Há alguns fatores em comum entre os últimos regimes militares no Brasil e na Argentina. Em ambos os casos, o deposto era um vice que ocupava a presidência devido a alguma tragédia - a morte de Perón no caso argentino, a estupidez de Jânio no caso brasileiro. Em ambos os casos, o deposto não correspondia ao peso de suas novas responsabilidades, abrindo um vácuo de poder que seria ocupado por fardados armados paranóicos embuídos de um sentido de missão que consideravam quase divina: eliminar os "subversivos" do país e alcançar um grau de desenvolvimento que consideravam impossível para civis corrompidos pela política. Esqueçam as teorias de conspiração que aprenderam no segundo grau, a longa noite latino-americana foi gerada em nossas próprias sociedades.

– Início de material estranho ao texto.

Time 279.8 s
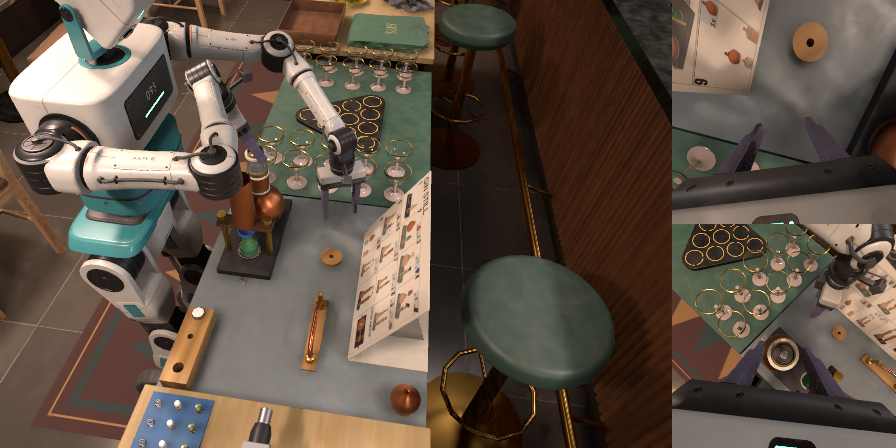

Acho que a diferença entre matar 3.000 e 30.000 é meramente quantitativa, não qualitativa - o pecado é tão grande que não permite gradações. De qualquer forma, é consenso que a ditadura argentina foi ainda pior que a brasileira, matou mais e não tinha certos pudores no exercício do poder, como manter o Congresso aberto. Como conseqüência, enquanto nossa transição para democracia foi "lenta, gradual e segura", a Argentina sofreu um processo mais abrupto, catalizado pela Guerra das Malvinas, muito mais rancoroso, com muito mais dor.

Ao contrário do Brasil, onde até mesmo aqueles que foram torturados pela ditadura e estão hoje no poder resistem a divulgar as pilhas de documentos secretos que poderiam levar a uma caça às bruxas, aqui as violações sistemáticas de Direitos Humanos cometidas pela ditadura militar são consideradas crimes contra a humanidade, não prescrevem. Conversando com meus colegas argentinos, fica claro que a questão é extremamente delicada. Chegam a baixar a voz ao falar do assunto. Um verdadeiro tabu, especialmente para aqueles que têm parentes militares. Há uma espécie de sentimento de culpa coletiva no ar, da mesma forma que alemães que nasceram depois da guerra não falam sobre Hitler.

Há poucas semanas, o 24 de março foi declarado feriado nacional - hoje é a primeira vez que a data é "celebrada". A maioria dos feriados na Argentina faz referência à morte de algum herói nacional, mas houve alguma polêmica se a data do golpe deveria ser lembrada com uma folga do trabalho. Mas mesmo as Avós da Praça de Maio vieram a apoiar a iniciativa do governo, com o entendimento de que o feriado não é um dia de comemoração, mas um dia para luto.

Me pergunto se a abordagem argentina, expurgar os pecados da ditadura militar com rancor e dor, não é melhor que nossa anistia ampla e irrestrita. Certas coisas não podem ser esquecidas, sob pena de se repetirem.